Separation of mass spectra of hydrogen-deuterium exchanged ions obtained by electrospray of solutions of biopolymers with unknown primary structure.

The work is dedicated to further development of our described method for analyzing mass spectra of biomolecules acquired as a result of hydrogen-deuterium exchange reactions (HDXs). The modified method consists of separating HDX distributions via their approximations by a minimum number of components corresponding to independent H/D substitutions and independent charge carrier retentions in different spatial isoforms or conformations of biomolecules with unknown primary structures. In this case, neither the natural isotopic distribution nor the exact number of active sites involved in HDXs and H+ or D+ attachments can be determined in advance. Original H/D electrospray mass spectra of an apamin solution were taken from our previous work. In that work, taking into account the natural isotopic distribution of apamin molecules, three main conformations of apamin ions were found as a result of separating the H/D mass spectra of the apamin solution for the gas flow with the addition of about 10% ND3 molecules. Using the proposed modified method that does not require knowledge of the primary structure of the biomolecules gave similar results with slight deviations of calculated HDX distributions of the apamin ions from those obtained earlier. The maximum difference between mean values of the calculated HDX distributions for ions of the same charge in both cases does not exceed a few percent. In addition, HDX mass spectra of the apamin complex with an adduct of unknown structure were processed. Such analysis gave also three main fractions of ions with relatively large contributions when ND3 was injected into a radio-frequency quadrupole. In the absence of ND3 flow, the results of calculations for apamin and its complex were close to each other too. The formation of the apamin complex most probably in solution was confirmed by performed calculations.

Two-dimensional decomposition of H-D exchange mass spectra of multicharged ions of biopolymers and their separation into components with independent H-D substitutions.
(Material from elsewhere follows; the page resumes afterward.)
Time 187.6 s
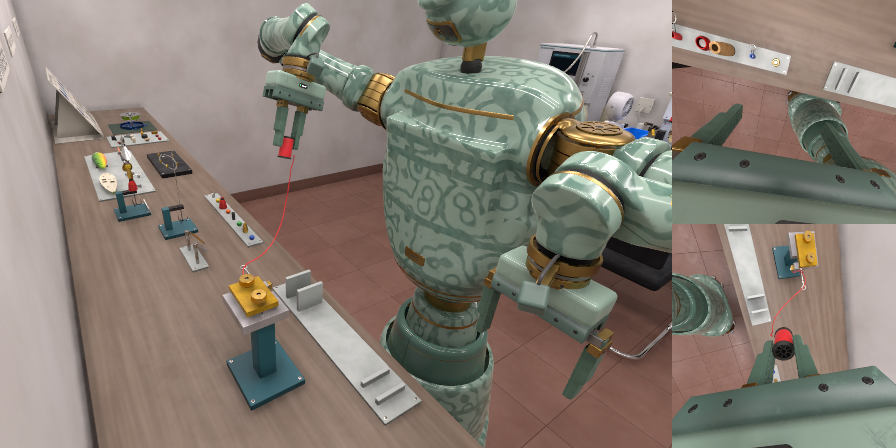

The work is aimed at developing a numerical method for analysing mass spectra of deutero-substituted multicharged ions of biopolymers to determine contributions of components presumably corresponding to different biomolecule conformations. The two-dimensional decomposition of the H-D exchange mass spectra of two, three and four charged apamin ions with their separation suggests that the reaction of apamin ions with ND3 molecules in the gas phase reveals hypothetically three different structural modifications of apamin ions. Usually for H-D exchange mass spectra, the presence of many resolvable protein structures was determined from measured distributions of peak intensities of ions with the same charge state. The method is new and has no published analogues. Graphical abstract.

Two possible improvements for mass spectrometry analysis of intact biomolecules.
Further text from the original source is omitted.